Harvey-Kelly was promoted to captain in 1914 and during the First World War he fought on the North West frontier having been ill when his unit was shipped to the Western Front. He was mentioned in dispatches three times, made a brevet major and was awarded the Distinguished Service Order in June 1919.

On 18 January 1920 he was promoted to major, and was at the staff college in Quetta in 1921. He was Military Attaché in Kabul between 1924 and 1926, and was awarded the MacGregor Memorial Medal for military reconnaissances and journeys of exploration. His papers concerning the expedition to Afghan Turkestan are held in the national archive. He retired from the Indian Army in 1928 and was promoted to Lieutenant-Colonel on retirement.

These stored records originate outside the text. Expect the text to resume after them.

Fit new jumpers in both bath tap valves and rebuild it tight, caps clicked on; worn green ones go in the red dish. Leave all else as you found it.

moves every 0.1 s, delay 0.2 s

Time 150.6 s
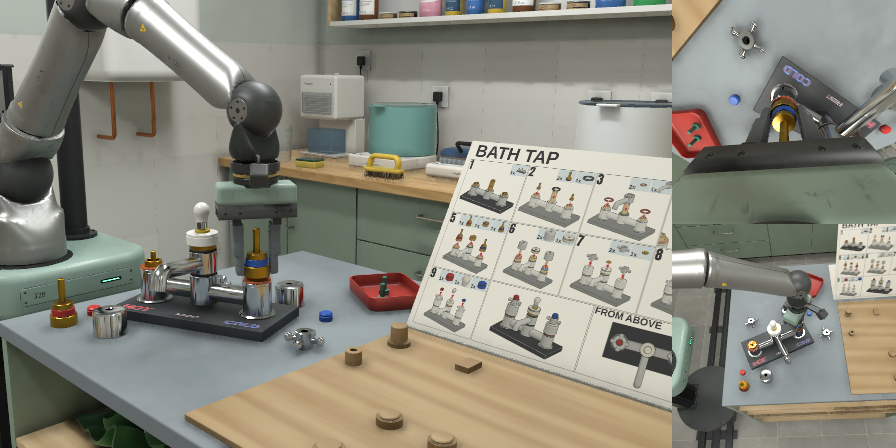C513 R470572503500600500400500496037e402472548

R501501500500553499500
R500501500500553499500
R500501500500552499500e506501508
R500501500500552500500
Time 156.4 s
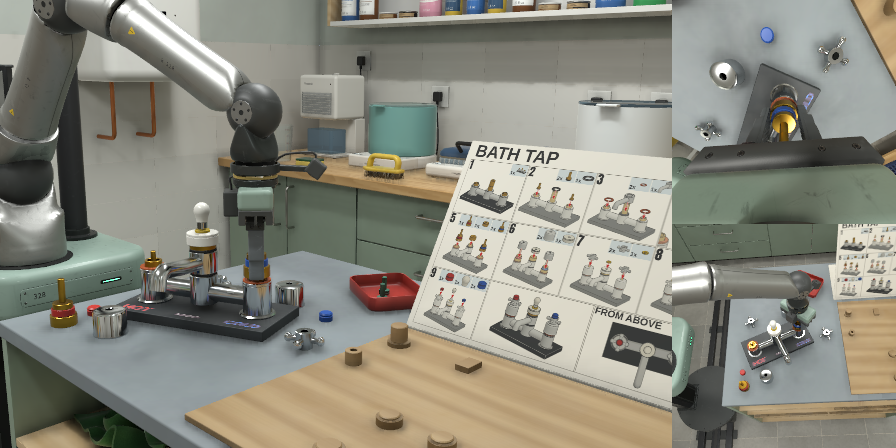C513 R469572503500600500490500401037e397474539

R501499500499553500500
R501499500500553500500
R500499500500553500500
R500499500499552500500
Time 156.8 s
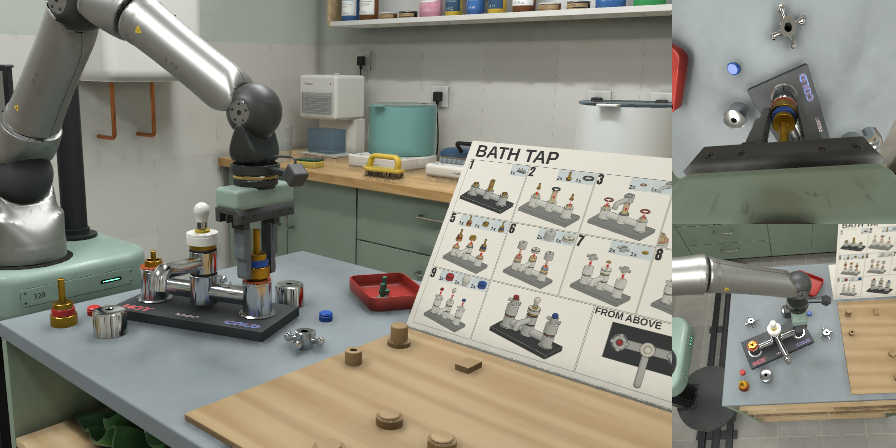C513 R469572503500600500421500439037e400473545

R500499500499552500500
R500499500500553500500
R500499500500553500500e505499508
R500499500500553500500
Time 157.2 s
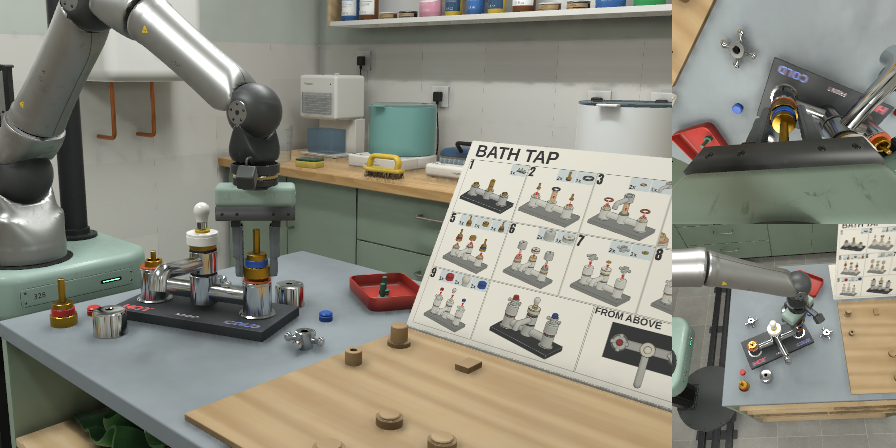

In 1922, Harvey-Kelly married Sybil Mary Nuttall M.B. B.S. D.P.H., daughter of Harry Nuttall JP MP. They had four sons and one daughter. In 1940 he wrote to The Times regarding an obituary of the comedian Harry Tate that had been published in the paper:

In 1913 an Indian officer rejoined his regiment after a tour of duty as orderly officer to King George V. When asked what was the most remarkable sight of his visit to Europe he answered "Tate Sahib's moustache."

Harvey-Kelly retired to his native Ireland, eventually settling in Clonhugh, County Westmeath where he died in 1982.